What I ended up doing was basically what you suggested to do using
Django's ORM: I ran two queries, one for Books and one for Authors.
Then I looped through and sewed them all together.

That was a fairly simple solution (which is the best kind), and I
thank you for pointing it out to me!

On Sep 1, 7:40 pm, Eric Abrahamsen <[EMAIL PROTECTED]> wrote:
> On Sep 2, 2008, at 9:52 AM,MrJogowrote:
>
>
>
> > I read that post, and now have a general idea of what to do, but I'm
> > still confused on the specifics. It doesn't help that my SQL is VERY
> > rusty.
>
> I'm really not the one to be walking you through this, since my own  
> success was a bit of a fluke, but maybe I can nudge things in the  
> right direction.
>
>
>
> > Am I supposed to use cursor.execute() to do the INITIAL lookup? That
> > is, instead of calling a filter, or whatnot, on each book entry, I do
> > a cursor.execute that gets the books I want AND the related living
> > authors in one fell swoop? Do I set that up as a custom Manager?
>
> The way I did it was one query for the base queryset, and then one  
> cursor.execute() that pulled out the extra info I wanted to attach to  
> each queryset object. You certainly could do one cursor.execute() to  
> retrieve the entire query, but then you'd have to work with raw data,  
> not nice python objects.
>
> Come to think of it, you might not even want to use cursor.execute().  
> I did that because all I wanted was an extra list of pks, not full  
> model instances. If you want to use the living authors as full  
> instances (ie call methods on them), then you could do this all with  
> Django's ORM: one query of books with living authors, one query of  
> living authors, then python to attach the two.
>
> Whether you set it up as custom manager or not mostly depends on how  
> often you expect to be using this particular query. More than once or  
> twice, and you might as well make it a manager method.
>
> > What would be the SQL for that? My model does not create an in between
> > table (such as appname_book_authors).

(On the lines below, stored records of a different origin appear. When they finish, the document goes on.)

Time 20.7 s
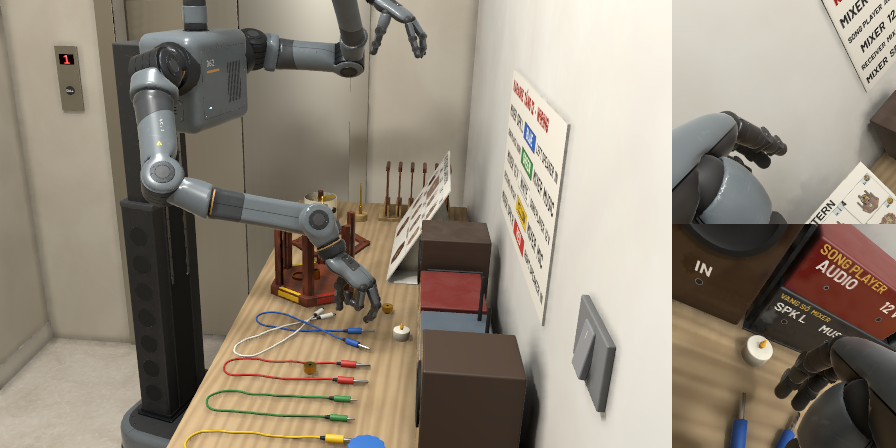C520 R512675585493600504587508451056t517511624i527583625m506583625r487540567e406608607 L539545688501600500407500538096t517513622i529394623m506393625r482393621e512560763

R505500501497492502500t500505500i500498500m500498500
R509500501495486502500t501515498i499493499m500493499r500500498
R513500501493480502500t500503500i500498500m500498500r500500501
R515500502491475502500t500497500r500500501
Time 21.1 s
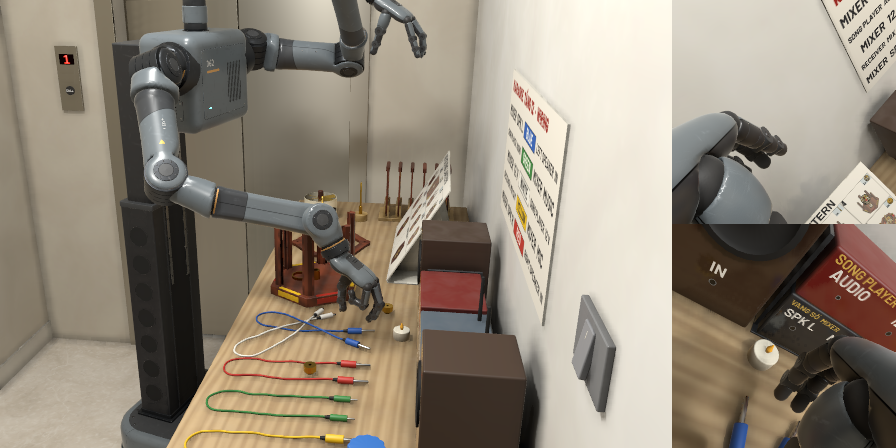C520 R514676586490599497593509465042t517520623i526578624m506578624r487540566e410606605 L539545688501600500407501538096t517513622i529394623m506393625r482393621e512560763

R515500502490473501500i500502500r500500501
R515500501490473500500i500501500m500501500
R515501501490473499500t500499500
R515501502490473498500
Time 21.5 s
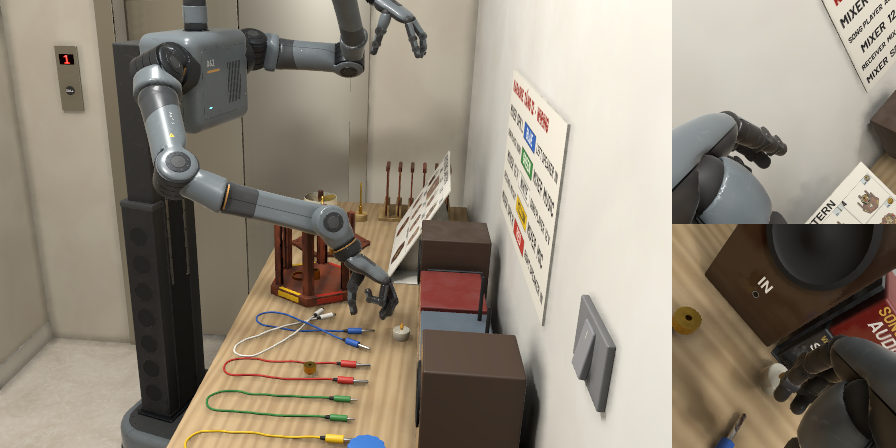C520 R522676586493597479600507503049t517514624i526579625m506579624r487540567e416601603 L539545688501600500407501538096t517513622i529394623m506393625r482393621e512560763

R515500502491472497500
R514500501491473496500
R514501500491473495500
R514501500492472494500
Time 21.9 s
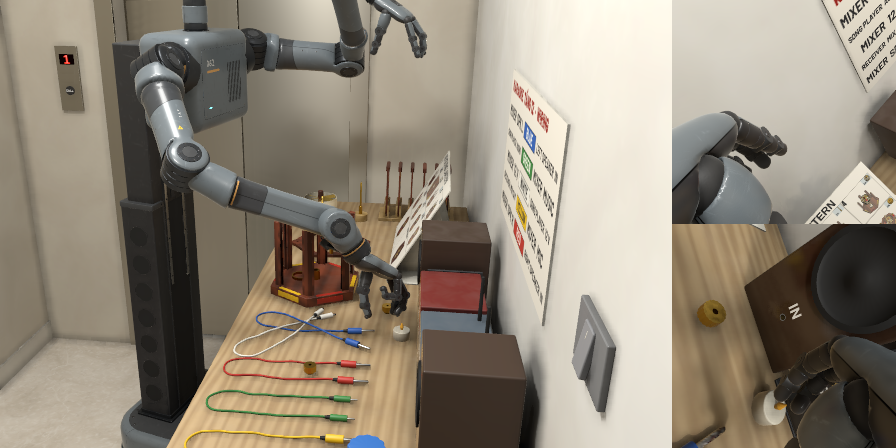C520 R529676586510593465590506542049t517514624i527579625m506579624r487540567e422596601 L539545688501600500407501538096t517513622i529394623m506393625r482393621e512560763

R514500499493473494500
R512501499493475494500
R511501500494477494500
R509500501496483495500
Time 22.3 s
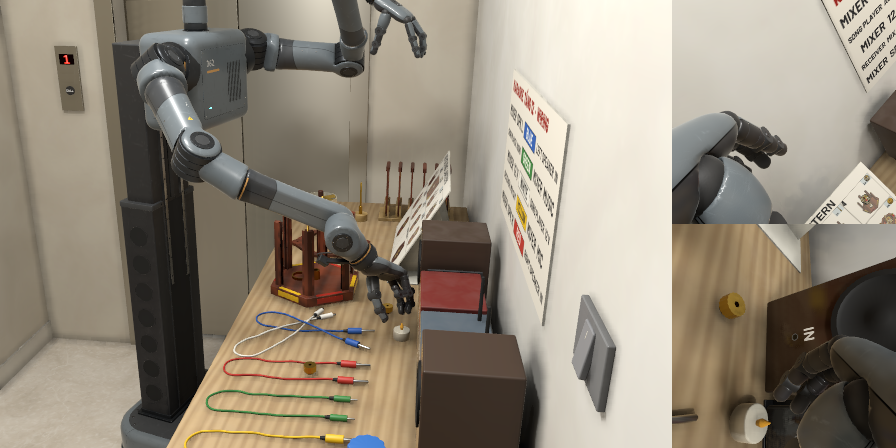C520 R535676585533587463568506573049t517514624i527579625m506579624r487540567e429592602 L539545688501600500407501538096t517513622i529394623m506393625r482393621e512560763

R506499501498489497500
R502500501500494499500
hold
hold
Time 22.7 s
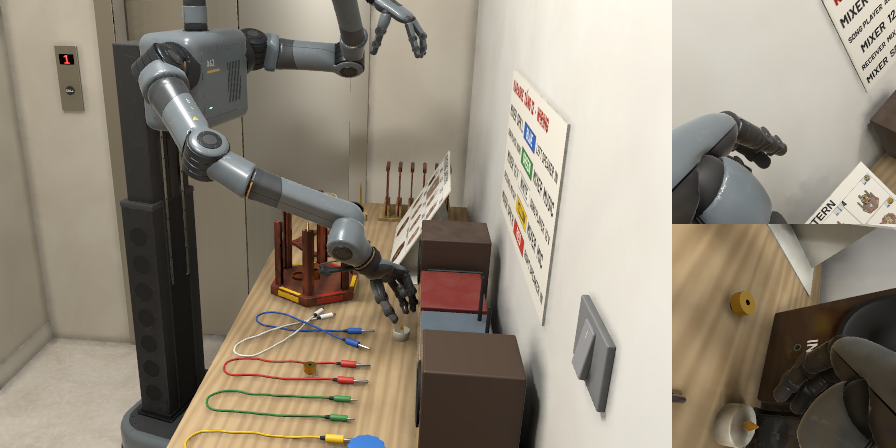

> > How do I append my results to a queryset?
>
> It depends on your table set up, but the basic concept is looping over  
> books, and giving each book a new attribute 'living_authors' which is  
> a list of Author instances.
>
> The model definitions you posted earlier are a little odd, you say  
> you've got a M2M relationship between books and author, but actually  
> your Author has a foreign key to Book – ie, each Author can only have  
> written one book. If it were a M2M relationship, you'd probably put an  
> M2M 'authors' field on Book, and leave Author alone. That would create  
> the appname_book_authors table...
>
> Let me know if the model structure you posted is really the one you  
> want to use, and I might be able to help with the next step...
>
> Yours,
> Eric
>
> > I tried to figure these things out on my own, but I just couldn't wrap
> > my head around it.
>
> > On Aug 26, 2:32 am, Eric Abrahamsen <[EMAIL PROTECTED]> wrote:
> >> On Aug 26, 2008, at 5:00 PM,MrJogowrote:
>
> >>> I guess I saw it as operating on a group of objects: filtering the
> >>> group of authors related to my_book by is_living. I also think I got
> >>> RelatedManager confused with Manager.
>
> >> Yaar, it can be a bit confusing. I guess what's important is to
> >> remember which model you've started your query with – all queries are
> >> relative to that table. I wonder if it's possibly to subclass
> >> RelatedManager and add custom methods, come to think of it...
>
> >>> I think I can handle two db hits, although it's not optimal. I wish
> >>> there was a way to get a set of data filtered on many levels (ie,  
> >>> only
> >>> books with living authors AND only the related living authors) with
> >>> one command/db hit.
>
> >> It will be more than two db hits if you've got to call
> >> living_authors() on every book in the set!
>
> >> Actually I needed to do something like this recently, here's a link  
> >> to
> >> the relevant 
> >> thread:http://groups.google.com/group/django-users/browse_thread/thread/9be1
> >> ...
>
> >> There's a lot of cruft in that thread, the basic idea is using
> >> cursor.execute() to do your subqueries (selecting all living authors
> >> per book), and then using pure python to attach those subqueries to
> >> your larger book queryset. It's not as painful as it sounds.
>
> >> Lastly, there are rumors of aggregation support coming soon/already
> >> here, but I'm not sure how that works (or even if it will solve these
> >> kinds of problems) so will say no more...
>
> >> E
>
> >>> On Aug 26, 2:10 am, Eric Abrahamsen <[EMAIL PROTECTED]> wrote:
> >>>> On Aug 25, 2008, at 3:11 PM,MrJogowrote:
>
> >>>>> How do I create a custom manager for many-to-many traversal? An
> >>>>> example will illustrate what I want to do better. Suppose I have  
> >>>>> the
> >>>>> following models.py:
>
> >>>>> class Book(models.Model):
> >>>>>  title = models.CharField(max_length=100)
>
> >>>>> class Author(models.Model):
> >>>>>  books = models.ForeignKey(Book)
> >>>>>  name = models.CharField(max_length=100)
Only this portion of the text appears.